The court justified its decision as follows:

The Court of Appeals has recognized that where the KFF alert flags a file as child pornography, an agent could be acting outside the scope of the warrant if he opens the flagged files without obtaining a new warrant. . . .

By opening the “Vicky” files flagged by the KFF alert, McNamee knew or should have known that those files would be outside the scope of the warrant to search for evidence of passport fraud or identity theft, particularly as the warrant did not specifically refer to evidence found in video files. . . .

. . . the Court finds that Agent McNamee took an affirmative additional step to enable the KFF alerts that would identify known child pornography files as part of his search for evidence of passport fraud or identity theft. In a case where the professed subject matter sought in the search bore no resemblance to child pornography, it is difficult to construe this as anything other than a deliberate expansion of the scope of the warrant, or at the very least, an affirmative step that effectively did so.
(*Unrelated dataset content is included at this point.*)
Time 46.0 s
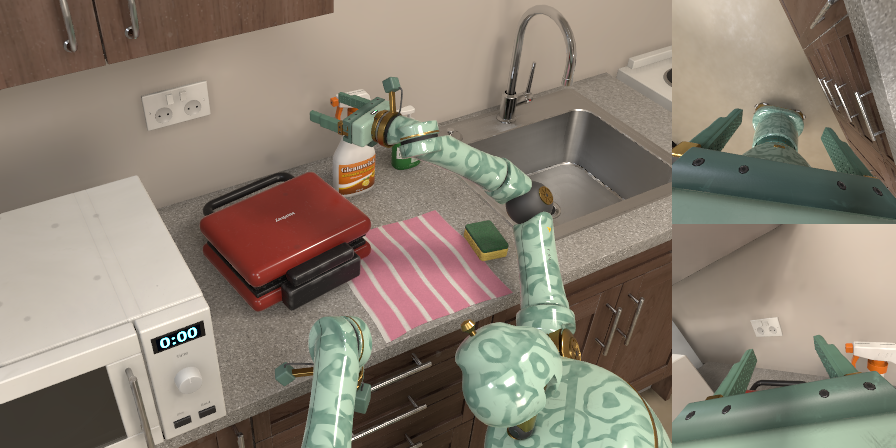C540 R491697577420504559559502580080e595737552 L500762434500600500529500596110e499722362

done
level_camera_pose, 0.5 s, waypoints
Holding that use of a method like KFF to search a computer which was not suspected of child pornography at the outset, is the correct outcome. As the court said, that was an affirmative step. The government argued that the evidence would have inevitably been found (which is likely true if they had just done a straight image search and ran through those images), but the court was unpersuaded by that argument, stating that it missed the point. And to the extent that the government intertwined the inevitability of file discovery to the plain view doctine, the court was still unpersuaded. The court stated that  the KFF had placed the officer somewhere he wasn’t supposed to be (by bringing the files directly to his attention) and that is different in kind from other cases where CP found in the course of an investigation is allowed because it is discovered inadvertently – often under plain view doctrine. The court noted that “the suggestion that the agent inadvertently came across a file when that same agent specifically set up the situation to find and highlight this type of file by ‘clicking’ to enable the KFF alert is untenable.”
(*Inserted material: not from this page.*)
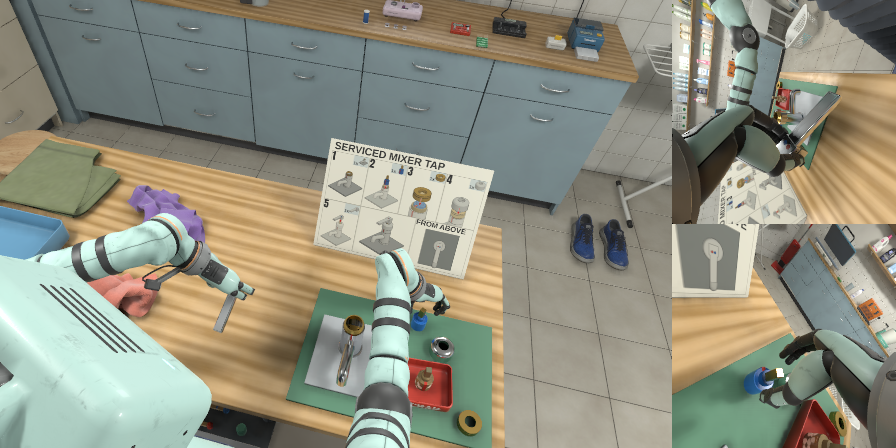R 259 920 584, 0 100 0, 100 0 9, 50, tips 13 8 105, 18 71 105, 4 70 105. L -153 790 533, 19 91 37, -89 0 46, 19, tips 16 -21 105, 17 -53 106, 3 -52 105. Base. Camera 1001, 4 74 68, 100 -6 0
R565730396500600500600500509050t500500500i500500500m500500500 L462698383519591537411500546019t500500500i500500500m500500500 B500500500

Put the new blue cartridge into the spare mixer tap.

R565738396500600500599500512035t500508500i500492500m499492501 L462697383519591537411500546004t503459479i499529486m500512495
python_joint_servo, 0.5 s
The court summed up the holding stating that each step in the process may not have violated the Fourth Amendment, but (1) the knowing use of the KFF with CP values, (2) the alerts on the CP,  and (3) the choice to open the files to confirm their contents combined to lead to only one permissible outcome: suppression.
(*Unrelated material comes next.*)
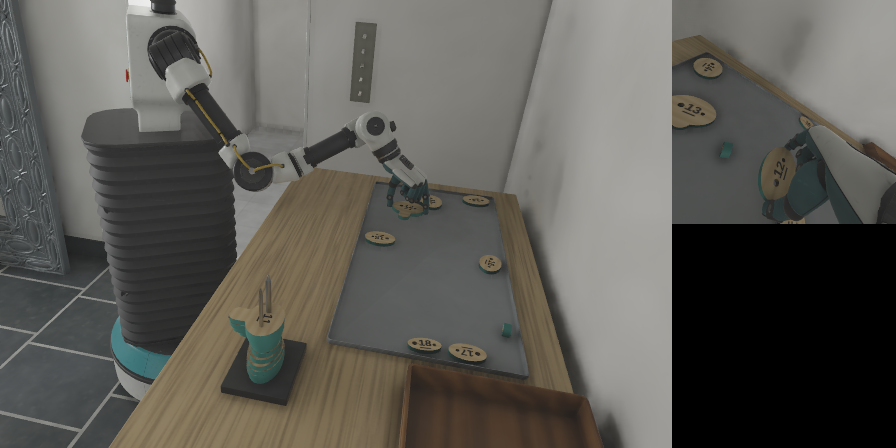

The court correctly noted that this problem is not going away, and that evidence from computers must be dealt with differently because of its permanence, and the unlikeliness of a staleness argument. The courts offered that:

Given the ever increasing state of technology and consequently, technology related crimes, the Court finds that this issue is not going to go away, and in fact, will likely become more prevalent and finely contoured. Digital images or files can be located nearly anywhere on a computer and “may be manipulated to hide their true contents.” . . . Accordingly, more comprehensive and systematic searches have been found to be reasonable. . . . Nevertheless, it is also important to note that there is normally no fear of degradation or dissipation of evidence or a rapidly evolving situation requiring the need to “shoot from the hip” in examining seized computer files without a proper warrant. . . . In fact, Judge Posner recently noted that the doctrine of staleness has taken on new contours as a result of technological advancements and the importance of employing a “realistic understanding of modern computer technology” when evaluating Fourth Amendment challenges to computer searches.